Italia, patria de la ópera y la comedia del arte, ha mostrado siempre su predilección por la farsa, el drama, la representación como teatro de las pasiones. Sus grandes actrices y actores han encarnado así, quizá como en ningún otro pueblo, un modo peculiar de estar en la vida y de significarse ante el mundo. Si Sophia Loren, Anna Magnani, Silvana Mangano, Claudia Cardinale y Alida Valli han elevado a su máxima expresión la belleza no siempre amable de la mujer italiana, su extraordinaria sensualidad pero también su carácter trágico, Alberto Sordi, Marcello Mastroianni, Vittorio Gassman, Ugo Tognazzi y Franco Citti han dibujado con maestría las sombras y luces de la virilidad latina, ese juego cambiante entre masculinidad y ternura, y los elementos irrenunciables de una de las culturas más añejas del planeta: la astucia, la risa, los códigos de honor. País complejo donde los haya, con tantos, demasiados Estados dentro de su Estado matriz, país acaso “sin verdad”, tal como lo definió uno de sus mayores intelectuales, Leonardo Sciascia, Italia ha logrado expresar a través del talento de sus intérpretes su difícil trayectoria desde su constitución unitaria, allá por 1871.

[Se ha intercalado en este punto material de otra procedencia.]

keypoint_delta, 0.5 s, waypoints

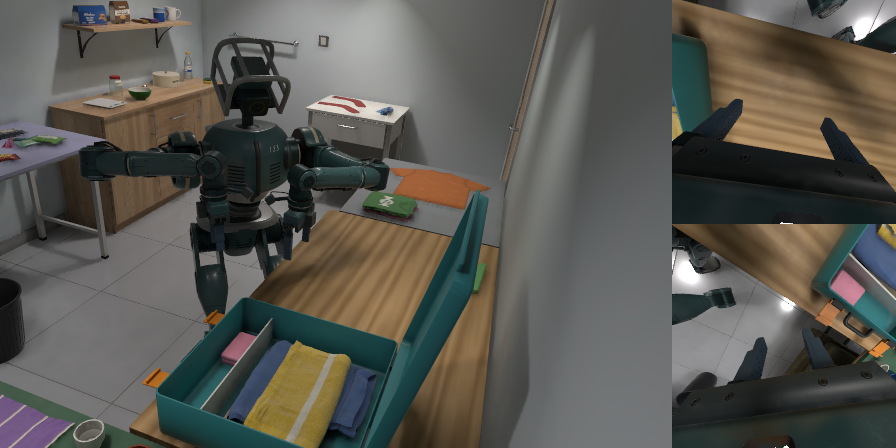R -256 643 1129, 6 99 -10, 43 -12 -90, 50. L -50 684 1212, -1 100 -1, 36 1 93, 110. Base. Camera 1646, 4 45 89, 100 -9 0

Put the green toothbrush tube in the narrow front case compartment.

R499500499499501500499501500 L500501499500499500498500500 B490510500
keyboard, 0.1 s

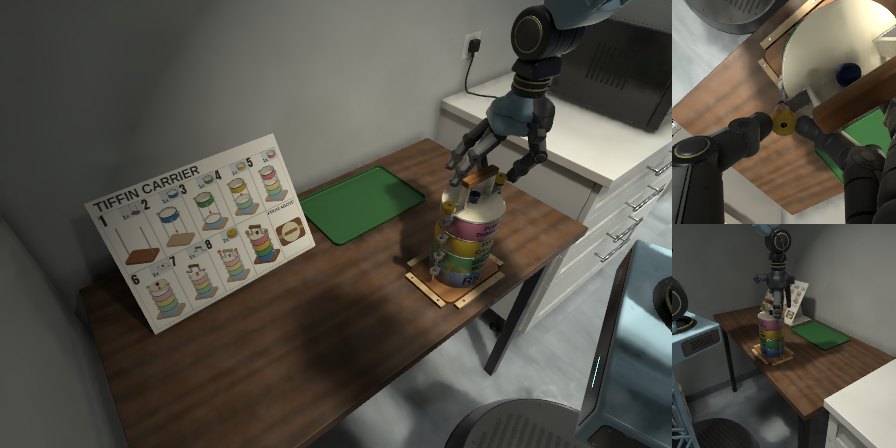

El último actor que viene mostrando con genio y sagacidad este ser de Italia tan peculiar y a la vez tan vulgarizado, tan resbaladizo y a menudo tan mal conocido, es Toni Servillo, actor fetiche de Paolo Sorrentino, con quien viene construyendo hasta la fecha una de las filmografías más importantes del reciente cine europeo. El arte de Servillo, que comenzó a dibujarse en Las consecuencias del amor y se democratizó en El Divo, con su inolvidable recreación de la figura de Giulio Andreotti, explota como una supernova en La gran belleza, donde interpreta al escritor Jep Gambardella, noctámbulo vividor que ha desperdiciado sus mejores años, en quien algunos han querido ver un trasunto envejecido del Marcello de La dolce vita, y que lo consagra como uno de los mayores actores que hoy nos puedan interpelar desde una pantalla. No es sencillo definir en qué consiste el talento de un actor de cine, pero empatía me parece un término decisivo. El actor de genio es quien logra que, mientras la mentira de la representación sucede, nosotros seamos sus manos, su corazón, su inteligencia, su miseria y su bondad. Aquel que logra el más curioso arte de seducción posible: que el espectador, independientemente de su edad, nacionalidad, creencias, raza e incluso sexo, se convierta en ese otro que desde la pantalla le está siendo revelado. Servillo lleva en La gran belleza esta capacidad de empatía hasta una altura difícil de parangonar en el cine moderno. La enorme fuerza visual de la película no sería la misma sin el recurso a este actor pleno de matices, capaz de conmovernos con su dolor y de indignarnos con su cinismo mediante un simple gesto. Capaz, en una palabra, de grabarse en la memoria sentimental de quien mira como una huella profunda y a la vez delicada: vivísima, fecunda, inolvidable.